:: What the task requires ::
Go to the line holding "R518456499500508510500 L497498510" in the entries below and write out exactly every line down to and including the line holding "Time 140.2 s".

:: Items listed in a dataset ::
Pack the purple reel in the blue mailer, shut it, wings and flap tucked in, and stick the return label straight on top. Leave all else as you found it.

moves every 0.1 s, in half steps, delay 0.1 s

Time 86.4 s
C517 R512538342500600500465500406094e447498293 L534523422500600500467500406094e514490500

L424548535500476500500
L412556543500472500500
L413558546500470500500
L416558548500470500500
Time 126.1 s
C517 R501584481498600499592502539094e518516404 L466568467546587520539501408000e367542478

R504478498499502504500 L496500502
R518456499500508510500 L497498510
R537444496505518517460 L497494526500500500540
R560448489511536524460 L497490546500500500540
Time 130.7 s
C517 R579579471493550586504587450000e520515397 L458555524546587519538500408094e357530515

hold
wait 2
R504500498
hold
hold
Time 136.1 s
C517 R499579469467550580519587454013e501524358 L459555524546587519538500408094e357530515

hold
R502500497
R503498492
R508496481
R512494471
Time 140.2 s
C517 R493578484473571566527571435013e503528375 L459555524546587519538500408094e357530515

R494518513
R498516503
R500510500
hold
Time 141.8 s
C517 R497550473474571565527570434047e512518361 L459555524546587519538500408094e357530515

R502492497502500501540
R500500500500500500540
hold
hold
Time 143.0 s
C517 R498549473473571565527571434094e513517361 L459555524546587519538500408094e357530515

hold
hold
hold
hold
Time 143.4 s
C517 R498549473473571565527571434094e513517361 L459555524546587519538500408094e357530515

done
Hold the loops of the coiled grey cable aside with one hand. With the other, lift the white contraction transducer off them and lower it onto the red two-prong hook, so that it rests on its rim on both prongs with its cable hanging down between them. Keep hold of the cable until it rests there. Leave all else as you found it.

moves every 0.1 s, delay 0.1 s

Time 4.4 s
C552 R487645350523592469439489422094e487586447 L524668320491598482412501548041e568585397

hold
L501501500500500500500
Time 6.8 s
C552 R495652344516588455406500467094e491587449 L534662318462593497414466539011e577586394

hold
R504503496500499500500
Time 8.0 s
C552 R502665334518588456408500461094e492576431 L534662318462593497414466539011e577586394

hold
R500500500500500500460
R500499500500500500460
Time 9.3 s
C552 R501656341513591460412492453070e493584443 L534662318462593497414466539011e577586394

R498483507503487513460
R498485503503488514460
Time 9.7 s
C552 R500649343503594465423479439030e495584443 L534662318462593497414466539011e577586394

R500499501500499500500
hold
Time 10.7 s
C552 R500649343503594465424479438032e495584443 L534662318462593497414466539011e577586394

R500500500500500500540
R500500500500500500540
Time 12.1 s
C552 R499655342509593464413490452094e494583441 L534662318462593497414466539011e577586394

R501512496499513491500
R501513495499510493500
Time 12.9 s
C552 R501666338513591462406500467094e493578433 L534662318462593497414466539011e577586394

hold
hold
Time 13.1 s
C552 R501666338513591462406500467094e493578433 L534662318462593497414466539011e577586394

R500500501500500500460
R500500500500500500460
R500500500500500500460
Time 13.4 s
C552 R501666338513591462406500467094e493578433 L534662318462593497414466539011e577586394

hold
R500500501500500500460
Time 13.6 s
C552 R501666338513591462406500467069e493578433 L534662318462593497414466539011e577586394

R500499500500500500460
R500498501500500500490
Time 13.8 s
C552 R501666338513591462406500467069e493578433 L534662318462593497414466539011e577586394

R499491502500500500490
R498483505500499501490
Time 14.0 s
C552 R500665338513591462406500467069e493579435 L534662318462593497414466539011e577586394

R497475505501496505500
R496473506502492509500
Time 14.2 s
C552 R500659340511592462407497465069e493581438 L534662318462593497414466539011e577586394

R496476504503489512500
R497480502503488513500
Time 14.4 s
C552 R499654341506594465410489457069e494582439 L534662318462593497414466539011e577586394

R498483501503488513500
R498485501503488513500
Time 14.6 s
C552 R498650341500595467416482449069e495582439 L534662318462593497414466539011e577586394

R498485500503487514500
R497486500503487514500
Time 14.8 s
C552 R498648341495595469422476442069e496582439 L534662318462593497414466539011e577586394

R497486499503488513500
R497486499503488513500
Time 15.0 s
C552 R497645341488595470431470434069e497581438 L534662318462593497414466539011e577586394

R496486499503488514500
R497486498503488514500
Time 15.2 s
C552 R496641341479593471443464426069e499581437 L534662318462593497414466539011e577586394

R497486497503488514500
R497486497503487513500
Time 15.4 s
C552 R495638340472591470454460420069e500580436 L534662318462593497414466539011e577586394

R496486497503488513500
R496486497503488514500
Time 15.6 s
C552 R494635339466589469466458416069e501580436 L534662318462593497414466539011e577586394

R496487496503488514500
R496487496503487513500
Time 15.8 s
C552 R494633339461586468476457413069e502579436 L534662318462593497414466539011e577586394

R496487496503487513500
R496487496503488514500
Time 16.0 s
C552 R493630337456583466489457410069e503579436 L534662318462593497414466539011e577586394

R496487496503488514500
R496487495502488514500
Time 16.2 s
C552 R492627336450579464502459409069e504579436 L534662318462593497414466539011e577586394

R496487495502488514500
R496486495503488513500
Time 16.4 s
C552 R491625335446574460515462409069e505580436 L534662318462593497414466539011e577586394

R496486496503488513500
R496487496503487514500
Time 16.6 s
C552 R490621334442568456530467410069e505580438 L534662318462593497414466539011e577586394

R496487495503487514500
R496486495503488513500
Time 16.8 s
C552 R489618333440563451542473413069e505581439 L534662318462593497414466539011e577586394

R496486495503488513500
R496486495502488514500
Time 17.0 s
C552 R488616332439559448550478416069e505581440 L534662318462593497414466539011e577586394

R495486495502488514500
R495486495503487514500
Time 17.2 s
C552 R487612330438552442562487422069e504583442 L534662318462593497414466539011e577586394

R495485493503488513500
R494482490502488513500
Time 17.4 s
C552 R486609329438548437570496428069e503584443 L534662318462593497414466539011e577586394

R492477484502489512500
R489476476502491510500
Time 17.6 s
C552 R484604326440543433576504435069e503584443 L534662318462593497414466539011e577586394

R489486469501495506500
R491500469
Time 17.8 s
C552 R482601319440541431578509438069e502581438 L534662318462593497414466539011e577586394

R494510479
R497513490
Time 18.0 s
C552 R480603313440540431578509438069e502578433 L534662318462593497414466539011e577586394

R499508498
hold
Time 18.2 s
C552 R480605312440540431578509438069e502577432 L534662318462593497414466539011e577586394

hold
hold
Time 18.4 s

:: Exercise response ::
R518456499500508510500 L497498510
R537444496505518517460 L497494526500500500540
R560448489511536524460 L497490546500500500540
Time 130.7 s
C517 R579579471493550586504587450000e520515397 L458555524546587519538500408094e357530515

hold
wait 2
R504500498
hold
hold
Time 136.1 s
C517 R499579469467550580519587454013e501524358 L459555524546587519538500408094e357530515

hold
R502500497
R503498492
R508496481
R512494471
Time 140.2 s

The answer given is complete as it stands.